The Buchanans picked Sophie up in Coventry and drove down to London in the Porsche, leaving Leander back at Great House with Sarah. They dropped the car off outside Richard’s Fulham pied-à-terre and caught a taxi into town where they met Chelsea at Bond Street. They would go to a restaurant nearby before hitting the shops for a while. Sophie had been excited enough by the thought of Topshop. The thought of going to Selfridges was enough to blow her mind. It was a teenage girl’s equivalent of Disneyland.
Meanwhile, Chelsea welcomed the opportunity to spend time with Annabel without having Ronnie there as well. Chelsea had wondered what it would have been like had the three women grown up together. Ronnie and Chelsea had been close as children. Would she have been close to Annabel too? From what little she knew of her long-lost sister, Chelsea was beginning to think they had quite a bit in common. While Ronnie was hot-headed and quick to take offence, Chelsea was better able to sit on her feelings. She sensed that Annabel was the same. More measured. Perhaps more anxious too, though maybe that was just because of the current circumstances. Who wouldn’t be anxious when their child was so unwell?
As it turned out, Chelsea and Annabel did have plenty in common and without Ronnie and Jacqui to monopolise the conversation, they were soon chatting like old friends. Away from Ronnie in particular, Annabel seemed much more relaxed and open.
Chelsea thought that perhaps she had some understanding of how Annabel must feel when talking to their middle sister. Chelsea herself often toned down tales of her own life for fear of being called hoity-toity or a snob. Though Ronnie was kind at heart and would give you the shirt off her back if you needed it – as demonstrated in her decision to give Izzy a kidney – she could get quite nasty if she thought she was somehow being left behind by the conversation or patronised. But Chelsea and Annabel had none of those worries when they talked to each other. They could talk about London to their hearts’ content without fear of leaving anyone out or appearing to be too exclusive. They could talk about restaurants and shops they both liked visiting. Chelsea could talk about her work. Annabel even seemed slightly in awe of Chelsea’s job at the magazine.
‘It’s five per cent glamour and ninety-five per cent spellcheck,’ Chelsea assured her.

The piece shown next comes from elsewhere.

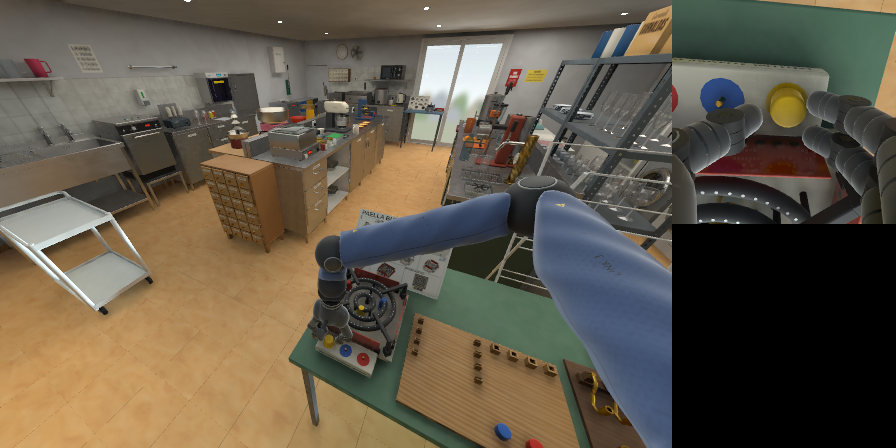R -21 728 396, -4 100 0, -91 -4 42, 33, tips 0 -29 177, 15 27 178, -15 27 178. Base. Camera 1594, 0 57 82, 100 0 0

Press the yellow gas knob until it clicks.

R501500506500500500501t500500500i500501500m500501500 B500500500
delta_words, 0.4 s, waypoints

‘I wish I’d done something creative,’ Annabel admitted. ‘I worked in the City until we had Izzy. I didn’t really like my job but I do sometimes miss the buzz of an office. I was thinking about setting up my own business,’ she added. ‘Before Izzy and … this.’ She indicated her bump, which could no longer be mistaken for the results of a weekend of overindulgence.
‘What sort of business?’ Chelsea asked.
‘Events. We’ve got some outhouses at the Great House. I thought we might do weddings. Something like that.’
‘Perhaps you still will. The baby won’t always be a baby and Izzy will soon be leaving home.’
Annabel smiled. ‘She will, won’t she? Once she’s had the transplant and gone back to school. In two years she could be at university just as we always hoped.’ Annabel exhaled deeply. ‘Oh, Chelsea. I can’t tell you what your sister is going to do for us. What a difference it will make. I thank God a thousand times a day that we met you all.’ She reached over and squeezed Chelsea’s hand. ‘We were totally without hope. Everything was looking so desperate. Now we can start looking forward to the future again.